Dans ses propos Mankeur Ndiaye avait souligné que la solution centrafricaine n’est pas militaire et par la même occasion il avait félicité les groupes armés qui se sont retirés de la CPC pour réintégrer l’accord de paix en Centrafrique, et appelant les autorités à privilégier le dialogue. Des propos qui, encore une fois, ne répondent pas aux attentes des Centrafricains qui exigent à nouveau le départ de la Minusca de la Centrafrique et comptent continuer les manifestations jusqu’à l’obtention de ce départ.

« Nous allons encore intensifier les actions, nous allons persister, nous allons même mourir pour notre pays; l’essentiel, c’est qu’ils doivent soit coopérer, coopérer ça veut dire ne pas coopérer avec la CPC, nous ne voulons pas de dialogue avec la CPC, pas de dialogue avec la COD 2020, CPC, COD 2020; c’est blanc bonnet, bonnet blanc. C’est les mêmes leaders, la libération du pays doit se poursuivre avec nos propres forces de défense et de sécurité et tous les alliés qui sont venus à notre secours », a martelé Noé Ndaye, responsable de l’organisation de la marche.

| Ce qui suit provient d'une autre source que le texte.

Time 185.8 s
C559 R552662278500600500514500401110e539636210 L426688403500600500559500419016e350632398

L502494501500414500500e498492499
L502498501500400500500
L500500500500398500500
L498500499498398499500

Il y a eu des manifestations qui sont normales comme forme d’expression démocratique, mais nous appelons à une sérénité nous voulons dire à tous que nous sommes un partenaire et que les points de vus ne doivent pas être vus comme un acte d’hostilité envers le gouvernement ou la population centrafricaine, nous sommes là pour aider comme nous le faisons depuis longtemps et nous allons continuer à aider en respectant la souveraineté de l’État.

Ce nouveau cycle de protestation se propage dans plusieurs pays d’Afrique. En effet, comme au Mali ou dans l’Est de la RDC, la Minusca est également dans le collimateur de la population. Et pour cause, en RDC, l’ONU est présente depuis plusieurs décennies maintenant, et tout comme tous les pays d’Afrique où se trouvent des troupes d’occupation militaires occidentales, les violences ne cessent de s’amplifier et ce sont les populations qui en paient le prix.

Les populations africaines savent maintenant ce qui se trame réellement. Si l’ONU ou les troupes d’occupations occidentales sont présentes dans un pays d’Afrique ce n’est certainement pas pour régler les problèmes sécuritaires. C’est un siège, une colonisation pure et simple du pays, et c’est exactement ce que ne veulent pas les populations maliennes, congolaises, centrafricaines, etc… Le ras-le-bol généralisé des populations africaines était prévisible, et il ne fait qu’augmenter de manière exponentielle et ce n’est qu’un début. Les pays d'Afrique n'ont vraiment pas besoin de la présence massive de l'ONU ou des militaires occidentaux. Les armées nationales, les populations et les gouvernements défendent parfaitement bien la souveraineté et l'intégrité de leurs pays respectifs. Et lorsqu'ils mènent des opérations de sécurisation, il y a des résultats concrets et rapides.